I was working on a project recently which involved data migration from Teradata to Hadoop. Most of the data migration was done using sqoop. However there was a requirement to do a quick lookup into Teradata table and do some processing in Spark. For this, I wanted to use Spark as it involves comparing data in Teradata table with HIVE table. So I connected Teradata via JDBC and created a dataframe from Teradata table. Next I created a dataframe from Hive table and did comparison. Let's see an example below for connecting Teradata to Spark directly via JDBC connection.

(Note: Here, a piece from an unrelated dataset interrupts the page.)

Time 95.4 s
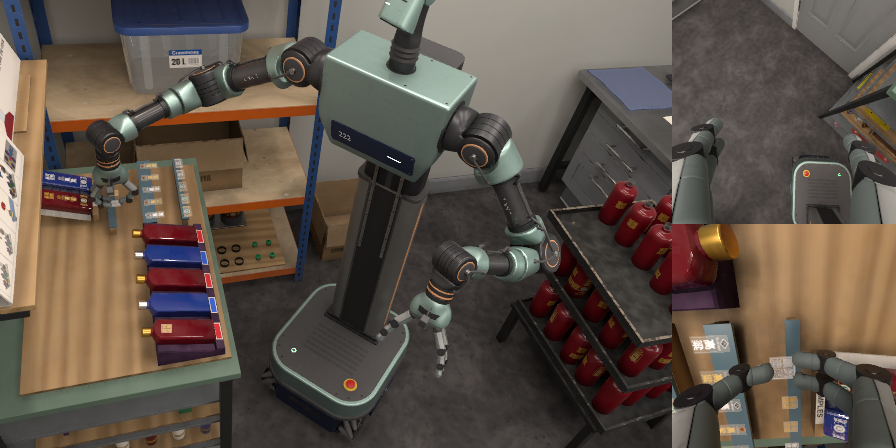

Step 1: Download the Jar files
We will need 3 jar files for creating connection to Teradata from Spark.
- terajdbc4.jar
- tdgssconfig.jar
- teradata-connector-1.4.4.jar
You can download these JAR files from teradata official website. Once downloaded keep the files in some local directory like /tmp/…
Step 2: Initiate spark-shell and pass all 3 Jar files
spark-shell --jars /tmp/raj/terajdbc4.jar,/tmp/raj/tdgssconfig.jar,/tmp/raj/teradata-connector-1.4.4.jar
Step 3: Spark JDBC to load Dataframe
Create a dataframe which will hold Teradata Output. We will use load method and will pass require properties like url, username, password, driver etc to establish connection.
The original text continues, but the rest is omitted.